El mayor número de pérdidas de registro sucedió en las elecciones de 2003 cuando acontecieron cinco casos. En los comicios de 1991, sucedieron cuatro extinciones. En 1994, 1997, 2000 y 2021 se presentaron tres desapariciones en cada uno de estos procesos electorales. En las votaciones de 2018, tuvieron lugar dos de estos incidentes. Finalmente, en las elecciones de 2009 y en 2015, sólo ocurrió una pérdida de registro. Así, en promedio, en cada elección dos agrupaciones de ciudadanos no logran conservar su registro como partido político.  Ver tabla 1.

Sobrevivir a una elección no es una tarea sencilla y asequible para las instituciones partidistas, ya que tienen que combatir, simultáneamente, en múltiples frentes de batalla para conservar su derecho de participar en las elecciones. Estos frentes se encuentran configurados por cinco elementos: condiciones legales, inclemencia del tiempo, fuego amigo, contexto histórico y enemigos invencibles.

Condiciones legales

La aplicación de la fórmula de la distribución igualitaria del 30 % y del reparto del 70 % conforme al porcentaje votos obtenidos, genera una desigualdad en materia financiera3 y mediática,4 ya que las grandes fuerzas tendrán más dinero y más spots en radio y televisión para conquistar votos. En tanto que las pequeñas instituciones son relegadas, puesto que con un menor presupuesto y con una menor exposición mediática tendrán que luchar en condiciones desfavorables para conseguir simpatías y votos. Dicha fórmula es una forma de control que limita el desempeño de los entes emergentes.

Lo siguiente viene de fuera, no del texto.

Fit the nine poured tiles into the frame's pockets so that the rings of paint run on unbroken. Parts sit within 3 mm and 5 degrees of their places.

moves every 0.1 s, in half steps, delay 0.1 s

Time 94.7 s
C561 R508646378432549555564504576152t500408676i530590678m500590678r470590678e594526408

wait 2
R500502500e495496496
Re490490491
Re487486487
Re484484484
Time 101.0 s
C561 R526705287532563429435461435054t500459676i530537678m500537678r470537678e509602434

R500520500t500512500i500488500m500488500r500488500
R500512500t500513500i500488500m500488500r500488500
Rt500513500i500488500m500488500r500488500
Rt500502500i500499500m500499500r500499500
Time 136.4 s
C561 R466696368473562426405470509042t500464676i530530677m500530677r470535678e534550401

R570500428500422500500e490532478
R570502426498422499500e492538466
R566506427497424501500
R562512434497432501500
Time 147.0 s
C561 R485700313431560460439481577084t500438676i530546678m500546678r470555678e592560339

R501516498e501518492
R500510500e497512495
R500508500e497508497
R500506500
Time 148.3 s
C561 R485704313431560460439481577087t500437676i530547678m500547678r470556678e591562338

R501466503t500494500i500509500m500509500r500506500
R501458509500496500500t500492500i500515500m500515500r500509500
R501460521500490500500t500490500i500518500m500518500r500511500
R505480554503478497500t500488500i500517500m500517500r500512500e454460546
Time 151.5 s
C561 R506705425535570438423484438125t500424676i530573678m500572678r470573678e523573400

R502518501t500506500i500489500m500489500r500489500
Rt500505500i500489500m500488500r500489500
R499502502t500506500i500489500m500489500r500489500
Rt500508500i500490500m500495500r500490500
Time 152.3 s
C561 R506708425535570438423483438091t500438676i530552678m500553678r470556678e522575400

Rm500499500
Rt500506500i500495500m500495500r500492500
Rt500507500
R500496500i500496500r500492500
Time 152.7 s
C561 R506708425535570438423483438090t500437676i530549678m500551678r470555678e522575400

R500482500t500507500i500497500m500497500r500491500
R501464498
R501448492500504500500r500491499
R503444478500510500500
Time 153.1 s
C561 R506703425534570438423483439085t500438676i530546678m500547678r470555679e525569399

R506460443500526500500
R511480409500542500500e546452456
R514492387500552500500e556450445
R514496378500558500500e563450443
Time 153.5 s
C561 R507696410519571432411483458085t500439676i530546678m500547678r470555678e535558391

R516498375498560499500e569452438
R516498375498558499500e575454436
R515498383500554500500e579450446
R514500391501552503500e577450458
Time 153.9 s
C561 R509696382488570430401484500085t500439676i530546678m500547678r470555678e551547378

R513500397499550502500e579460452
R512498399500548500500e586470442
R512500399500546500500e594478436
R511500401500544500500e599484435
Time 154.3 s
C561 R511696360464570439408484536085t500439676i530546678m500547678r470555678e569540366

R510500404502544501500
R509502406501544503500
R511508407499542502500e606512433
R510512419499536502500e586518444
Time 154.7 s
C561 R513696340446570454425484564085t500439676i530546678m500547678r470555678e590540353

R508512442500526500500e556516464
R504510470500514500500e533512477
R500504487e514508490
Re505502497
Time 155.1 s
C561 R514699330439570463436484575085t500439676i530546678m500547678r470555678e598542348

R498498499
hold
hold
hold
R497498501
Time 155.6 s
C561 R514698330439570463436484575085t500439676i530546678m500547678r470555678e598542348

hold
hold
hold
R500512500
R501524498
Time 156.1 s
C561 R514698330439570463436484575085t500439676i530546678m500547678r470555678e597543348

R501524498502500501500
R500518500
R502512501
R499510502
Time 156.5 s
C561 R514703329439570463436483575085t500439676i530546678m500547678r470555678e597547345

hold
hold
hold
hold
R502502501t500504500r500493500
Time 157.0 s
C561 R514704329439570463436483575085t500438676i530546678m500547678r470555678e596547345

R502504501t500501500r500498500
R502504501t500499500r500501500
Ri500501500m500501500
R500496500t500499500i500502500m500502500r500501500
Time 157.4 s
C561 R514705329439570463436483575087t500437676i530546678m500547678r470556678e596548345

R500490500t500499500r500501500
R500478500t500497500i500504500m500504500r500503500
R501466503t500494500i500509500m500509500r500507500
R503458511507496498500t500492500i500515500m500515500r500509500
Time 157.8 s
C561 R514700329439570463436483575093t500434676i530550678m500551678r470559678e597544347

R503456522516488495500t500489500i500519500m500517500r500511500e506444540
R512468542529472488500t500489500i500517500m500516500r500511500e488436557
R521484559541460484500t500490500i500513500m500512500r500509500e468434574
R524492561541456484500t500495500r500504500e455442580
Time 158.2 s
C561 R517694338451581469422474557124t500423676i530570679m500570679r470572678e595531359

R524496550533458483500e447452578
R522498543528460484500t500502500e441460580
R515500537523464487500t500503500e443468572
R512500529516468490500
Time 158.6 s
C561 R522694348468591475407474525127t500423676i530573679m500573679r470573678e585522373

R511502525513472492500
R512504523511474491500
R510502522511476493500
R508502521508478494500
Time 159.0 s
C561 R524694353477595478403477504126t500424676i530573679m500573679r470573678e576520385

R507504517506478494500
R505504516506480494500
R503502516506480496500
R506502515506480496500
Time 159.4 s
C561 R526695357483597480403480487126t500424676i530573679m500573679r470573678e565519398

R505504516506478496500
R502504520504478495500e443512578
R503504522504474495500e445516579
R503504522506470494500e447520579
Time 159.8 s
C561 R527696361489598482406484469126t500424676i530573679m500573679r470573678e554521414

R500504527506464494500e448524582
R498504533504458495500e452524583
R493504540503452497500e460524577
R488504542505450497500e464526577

Los nuevos partidos políticos sólo participan en la distribución de los tiempos en los medios de comunicación en el rubro del reparto igualitario del 30 %.5 En materia financiera se les otorgará a el 2 % del monto que por financiamiento total les corresponda a los partidos políticos para el sostenimiento de sus actividades ordinarias permanentes.6 Nuevamente, estas reglas limitan y marginan la capacidad económica y el impacto mediático para obtener buenos resultados, lo que induce una brecha insuperable entre las fuerzas políticas y los nuevos entes partidistas.

Inclemencia temporal

Los nuevos partidos políticos no cuentan con tiempo para la planificación de los comicios. Es más, no tienen ni seis meses para alistarse, ya que sólo cuentan con dos meses para adaptarse a su nueva realidad cuando el proceso electoral ha dado comienzo.7 Disponen de cinco meses para organizar sus precampañas, siete meses para definir su plataforma electoral y nueve más para elegir sus candidaturas, así como para planificar 300 campañas de diputaciones y decenas o centenas de campañas locales.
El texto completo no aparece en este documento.